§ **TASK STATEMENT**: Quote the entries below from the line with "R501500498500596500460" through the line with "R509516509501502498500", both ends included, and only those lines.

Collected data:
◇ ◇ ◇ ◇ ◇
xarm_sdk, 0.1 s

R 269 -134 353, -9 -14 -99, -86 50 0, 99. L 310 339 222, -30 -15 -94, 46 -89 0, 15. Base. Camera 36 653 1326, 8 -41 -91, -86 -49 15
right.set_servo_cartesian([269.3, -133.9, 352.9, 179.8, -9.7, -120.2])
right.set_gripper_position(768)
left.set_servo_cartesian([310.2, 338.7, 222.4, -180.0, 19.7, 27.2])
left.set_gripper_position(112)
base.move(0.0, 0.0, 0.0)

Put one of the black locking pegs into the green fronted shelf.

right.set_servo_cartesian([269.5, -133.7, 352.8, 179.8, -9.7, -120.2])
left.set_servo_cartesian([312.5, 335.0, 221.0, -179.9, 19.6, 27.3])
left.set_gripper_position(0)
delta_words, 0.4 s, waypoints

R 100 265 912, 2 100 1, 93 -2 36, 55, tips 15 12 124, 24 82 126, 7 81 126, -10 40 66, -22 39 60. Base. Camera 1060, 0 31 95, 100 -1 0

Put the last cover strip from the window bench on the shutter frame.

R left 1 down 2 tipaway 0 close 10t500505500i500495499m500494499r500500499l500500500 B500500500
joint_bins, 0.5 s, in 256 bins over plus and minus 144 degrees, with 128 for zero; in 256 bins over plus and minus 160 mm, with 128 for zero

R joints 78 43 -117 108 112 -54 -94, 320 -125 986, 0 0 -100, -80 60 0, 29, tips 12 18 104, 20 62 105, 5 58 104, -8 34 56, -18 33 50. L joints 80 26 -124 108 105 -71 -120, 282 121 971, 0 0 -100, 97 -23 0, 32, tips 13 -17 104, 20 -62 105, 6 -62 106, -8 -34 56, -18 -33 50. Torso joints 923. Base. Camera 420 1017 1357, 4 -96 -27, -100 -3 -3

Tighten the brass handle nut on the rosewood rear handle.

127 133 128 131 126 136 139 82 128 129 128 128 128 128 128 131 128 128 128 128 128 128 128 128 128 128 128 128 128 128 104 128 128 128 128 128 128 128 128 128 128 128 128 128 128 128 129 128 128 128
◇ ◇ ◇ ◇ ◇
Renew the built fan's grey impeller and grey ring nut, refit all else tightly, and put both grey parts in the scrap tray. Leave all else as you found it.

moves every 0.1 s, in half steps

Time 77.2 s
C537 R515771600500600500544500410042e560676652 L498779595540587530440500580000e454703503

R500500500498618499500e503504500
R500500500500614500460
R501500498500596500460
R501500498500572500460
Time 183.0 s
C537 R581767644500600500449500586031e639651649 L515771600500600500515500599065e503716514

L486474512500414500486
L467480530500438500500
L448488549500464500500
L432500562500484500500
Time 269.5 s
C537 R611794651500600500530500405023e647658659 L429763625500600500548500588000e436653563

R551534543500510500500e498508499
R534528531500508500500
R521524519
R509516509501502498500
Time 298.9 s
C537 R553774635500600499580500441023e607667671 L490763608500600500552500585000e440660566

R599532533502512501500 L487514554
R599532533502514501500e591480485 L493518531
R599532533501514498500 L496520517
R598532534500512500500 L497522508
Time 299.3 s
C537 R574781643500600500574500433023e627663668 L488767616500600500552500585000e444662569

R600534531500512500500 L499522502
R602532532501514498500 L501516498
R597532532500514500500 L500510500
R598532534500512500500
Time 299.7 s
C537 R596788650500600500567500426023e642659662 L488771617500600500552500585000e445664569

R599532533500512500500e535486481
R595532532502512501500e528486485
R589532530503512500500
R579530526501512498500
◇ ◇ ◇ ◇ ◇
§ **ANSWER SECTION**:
R501500498500596500460
R501500498500572500460
Time 183.0 s
C537 R581767644500600500449500586031e639651649 L515771600500600500515500599065e503716514

L486474512500414500486
L467480530500438500500
L448488549500464500500
L432500562500484500500
Time 269.5 s
C537 R611794651500600500530500405023e647658659 L429763625500600500548500588000e436653563

R551534543500510500500e498508499
R534528531500508500500
R521524519
R509516509501502498500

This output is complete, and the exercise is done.